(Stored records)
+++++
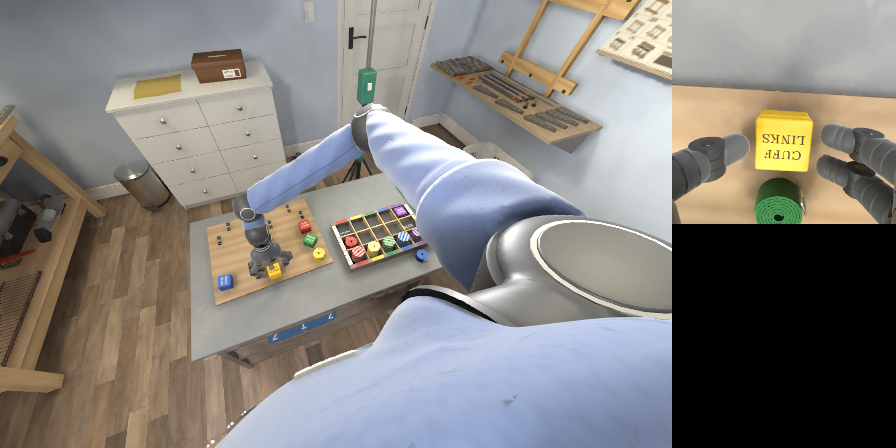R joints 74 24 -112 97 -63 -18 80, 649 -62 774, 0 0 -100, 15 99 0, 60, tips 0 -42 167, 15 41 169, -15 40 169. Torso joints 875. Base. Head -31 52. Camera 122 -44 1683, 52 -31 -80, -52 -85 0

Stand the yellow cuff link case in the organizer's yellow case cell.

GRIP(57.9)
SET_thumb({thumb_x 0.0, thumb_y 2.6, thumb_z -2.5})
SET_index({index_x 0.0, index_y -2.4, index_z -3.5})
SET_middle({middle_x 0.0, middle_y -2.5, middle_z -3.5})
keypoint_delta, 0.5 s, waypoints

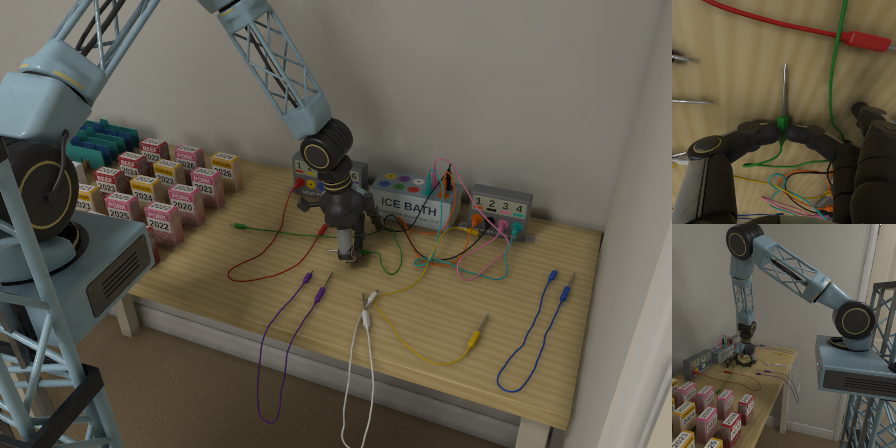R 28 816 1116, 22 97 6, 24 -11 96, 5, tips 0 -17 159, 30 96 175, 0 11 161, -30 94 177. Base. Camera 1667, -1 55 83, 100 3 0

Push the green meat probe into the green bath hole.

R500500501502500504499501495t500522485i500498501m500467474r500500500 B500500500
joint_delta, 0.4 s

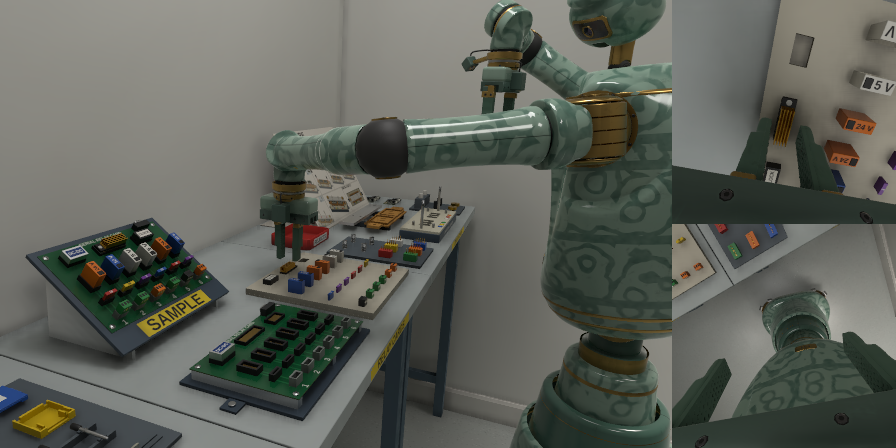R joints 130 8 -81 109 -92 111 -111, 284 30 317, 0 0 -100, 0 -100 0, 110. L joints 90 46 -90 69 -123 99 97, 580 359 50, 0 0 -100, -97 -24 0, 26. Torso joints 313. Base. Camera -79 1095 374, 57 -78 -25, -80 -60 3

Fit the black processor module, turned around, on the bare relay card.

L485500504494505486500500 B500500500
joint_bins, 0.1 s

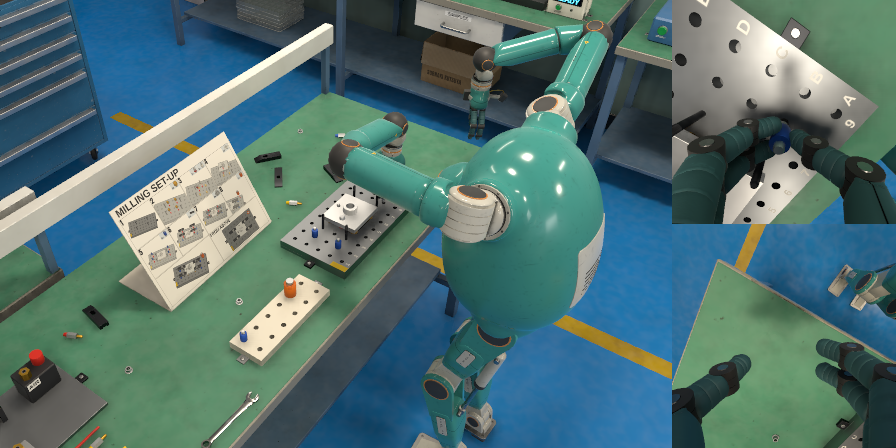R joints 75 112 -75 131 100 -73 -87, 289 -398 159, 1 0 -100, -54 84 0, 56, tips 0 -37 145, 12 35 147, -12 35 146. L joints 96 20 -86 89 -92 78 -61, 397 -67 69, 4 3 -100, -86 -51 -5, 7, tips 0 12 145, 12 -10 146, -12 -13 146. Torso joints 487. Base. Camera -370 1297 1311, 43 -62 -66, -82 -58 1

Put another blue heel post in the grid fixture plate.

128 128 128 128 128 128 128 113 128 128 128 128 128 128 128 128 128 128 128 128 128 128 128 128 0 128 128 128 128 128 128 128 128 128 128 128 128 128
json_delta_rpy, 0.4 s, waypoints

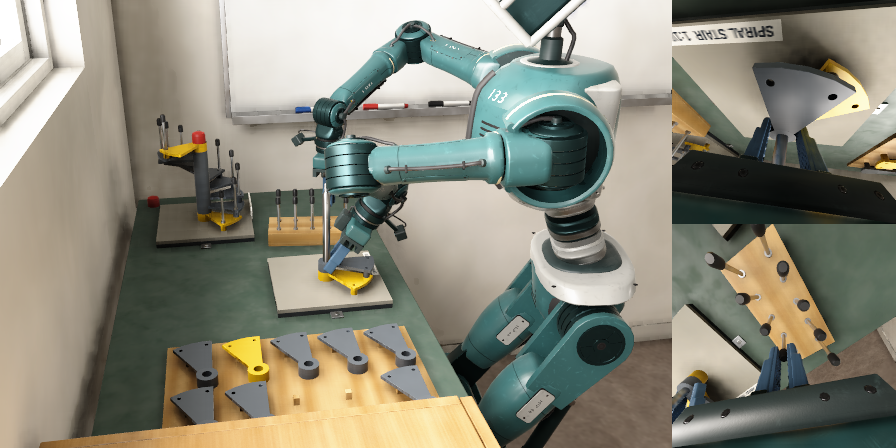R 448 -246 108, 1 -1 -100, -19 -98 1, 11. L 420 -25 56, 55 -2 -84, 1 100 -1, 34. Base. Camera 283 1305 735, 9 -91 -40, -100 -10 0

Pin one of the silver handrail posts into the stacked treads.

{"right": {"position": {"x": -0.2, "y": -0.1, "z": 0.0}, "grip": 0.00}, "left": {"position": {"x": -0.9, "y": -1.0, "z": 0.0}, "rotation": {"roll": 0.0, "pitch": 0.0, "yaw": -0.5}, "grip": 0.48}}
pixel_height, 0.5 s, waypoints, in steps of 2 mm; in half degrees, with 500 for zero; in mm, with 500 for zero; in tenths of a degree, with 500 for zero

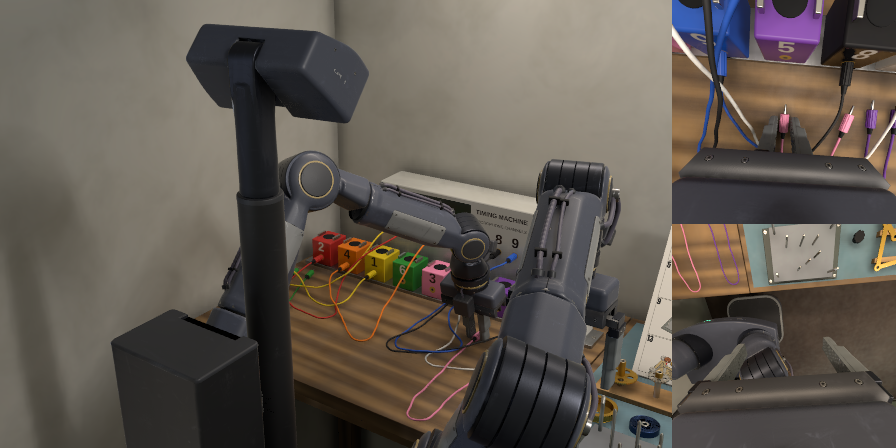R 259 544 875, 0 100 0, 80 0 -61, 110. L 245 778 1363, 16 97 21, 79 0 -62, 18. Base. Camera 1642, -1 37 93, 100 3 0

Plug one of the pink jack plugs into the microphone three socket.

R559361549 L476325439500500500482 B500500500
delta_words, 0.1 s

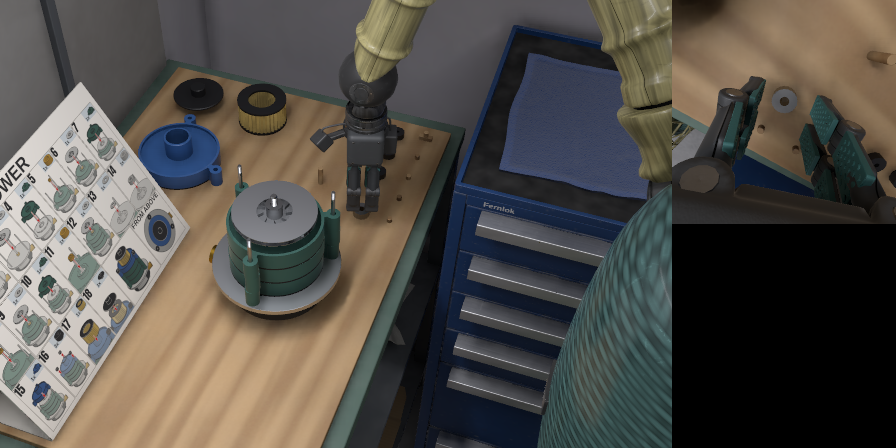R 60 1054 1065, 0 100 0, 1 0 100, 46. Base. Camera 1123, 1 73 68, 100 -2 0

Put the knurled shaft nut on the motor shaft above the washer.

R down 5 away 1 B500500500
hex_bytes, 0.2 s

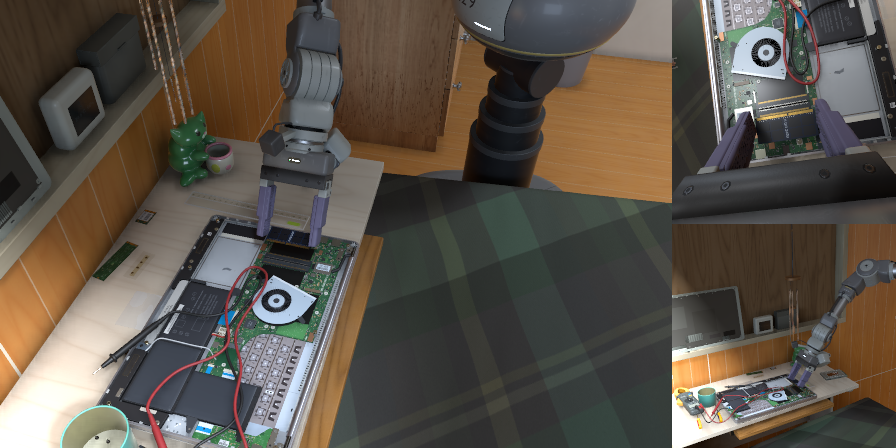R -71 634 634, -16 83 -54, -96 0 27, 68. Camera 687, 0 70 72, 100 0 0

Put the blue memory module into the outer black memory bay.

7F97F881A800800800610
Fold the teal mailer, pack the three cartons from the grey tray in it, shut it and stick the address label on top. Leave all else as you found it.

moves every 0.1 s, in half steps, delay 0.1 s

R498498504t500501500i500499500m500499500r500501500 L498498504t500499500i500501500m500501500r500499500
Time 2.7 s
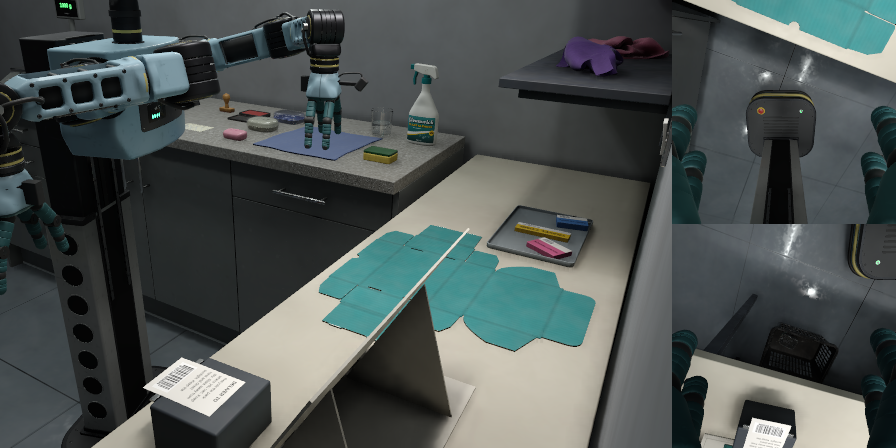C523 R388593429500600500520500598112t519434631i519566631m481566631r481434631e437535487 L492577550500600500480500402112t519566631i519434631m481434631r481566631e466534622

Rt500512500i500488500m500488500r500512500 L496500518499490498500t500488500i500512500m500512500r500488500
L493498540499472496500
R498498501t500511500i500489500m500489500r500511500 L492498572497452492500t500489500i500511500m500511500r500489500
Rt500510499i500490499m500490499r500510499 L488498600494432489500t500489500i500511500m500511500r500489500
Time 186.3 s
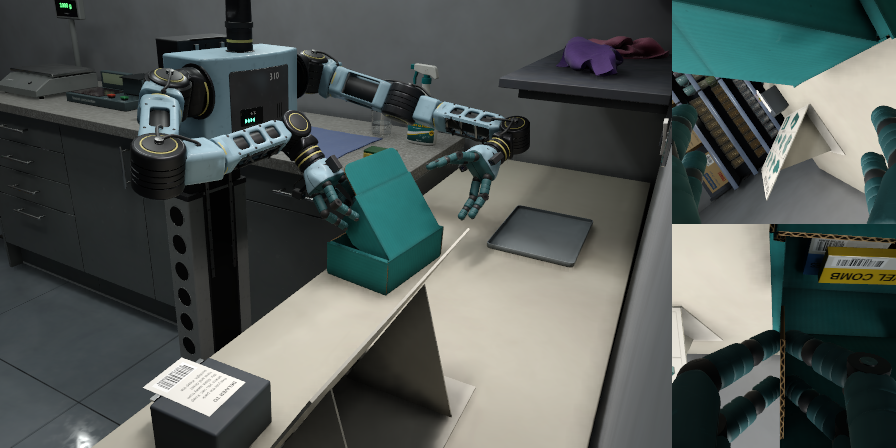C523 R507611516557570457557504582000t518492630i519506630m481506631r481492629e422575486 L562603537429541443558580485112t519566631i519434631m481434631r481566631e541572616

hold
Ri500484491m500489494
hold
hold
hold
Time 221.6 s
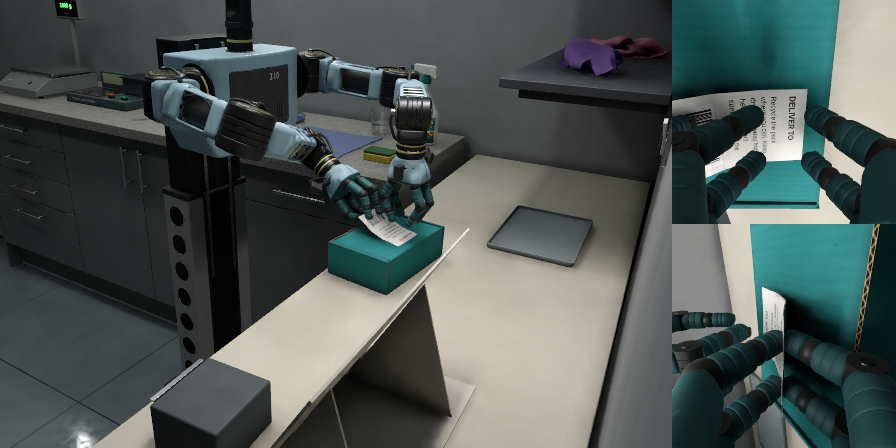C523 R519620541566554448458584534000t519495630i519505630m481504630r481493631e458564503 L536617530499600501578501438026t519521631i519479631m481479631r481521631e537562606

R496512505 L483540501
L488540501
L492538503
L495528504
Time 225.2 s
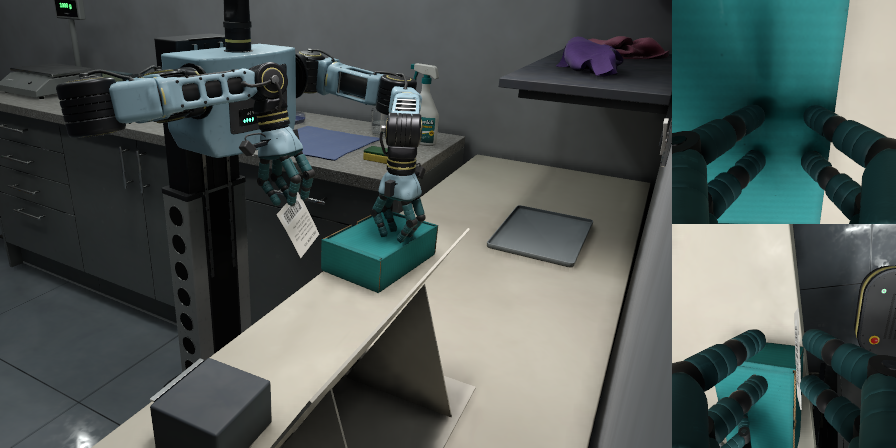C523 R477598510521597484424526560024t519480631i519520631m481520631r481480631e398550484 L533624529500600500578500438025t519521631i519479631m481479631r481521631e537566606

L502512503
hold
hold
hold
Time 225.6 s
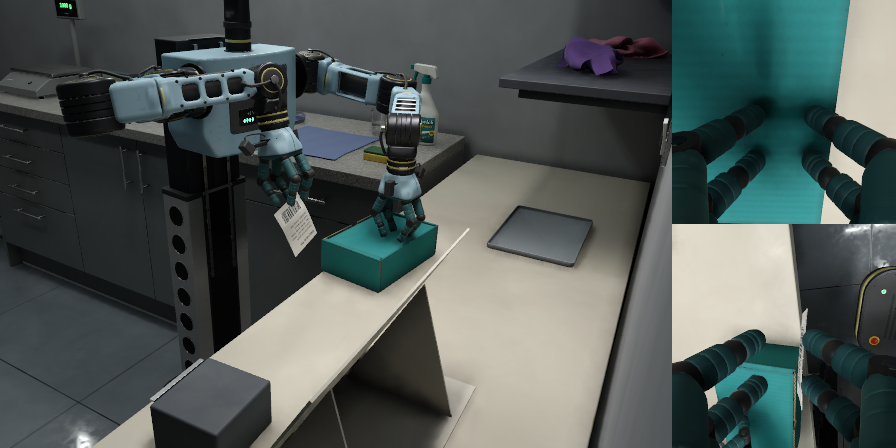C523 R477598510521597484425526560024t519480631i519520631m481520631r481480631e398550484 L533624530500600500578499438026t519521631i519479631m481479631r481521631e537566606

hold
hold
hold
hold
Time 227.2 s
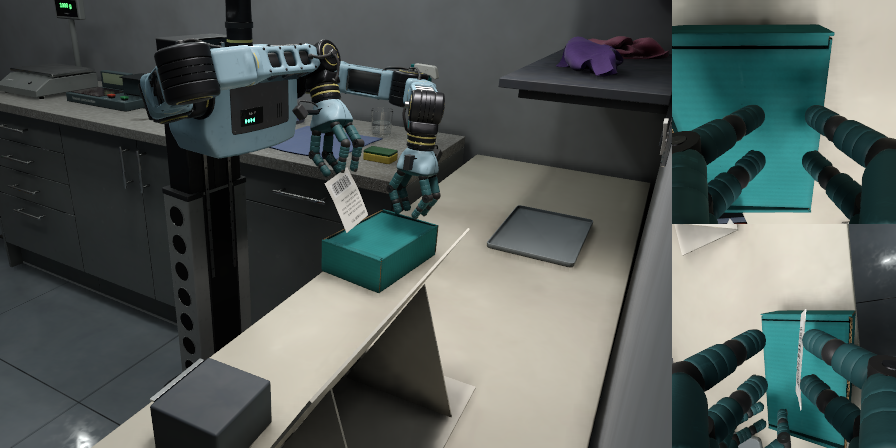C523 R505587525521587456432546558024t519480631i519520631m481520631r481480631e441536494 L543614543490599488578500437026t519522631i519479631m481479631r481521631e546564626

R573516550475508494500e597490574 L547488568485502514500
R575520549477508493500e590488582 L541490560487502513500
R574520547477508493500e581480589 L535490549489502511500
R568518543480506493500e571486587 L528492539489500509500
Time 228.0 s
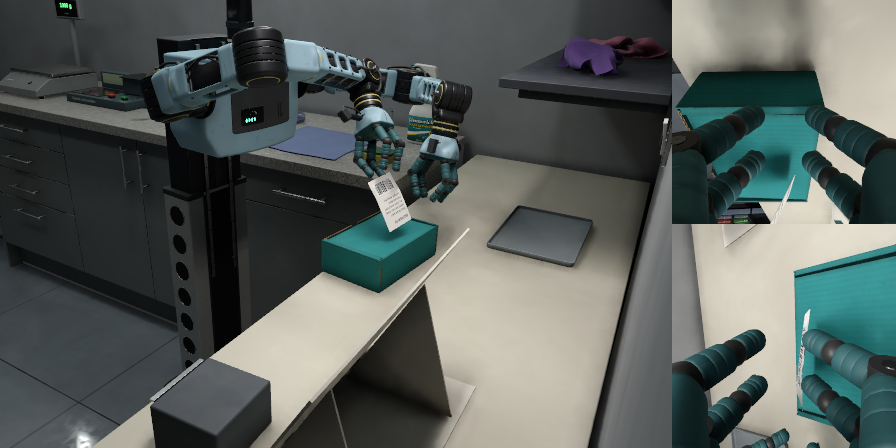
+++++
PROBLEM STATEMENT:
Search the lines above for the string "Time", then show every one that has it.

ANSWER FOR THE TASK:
Time 2.7 s
Time 186.3 s
Time 221.6 s
Time 225.2 s
Time 225.6 s
Time 227.2 s
Time 228.0 s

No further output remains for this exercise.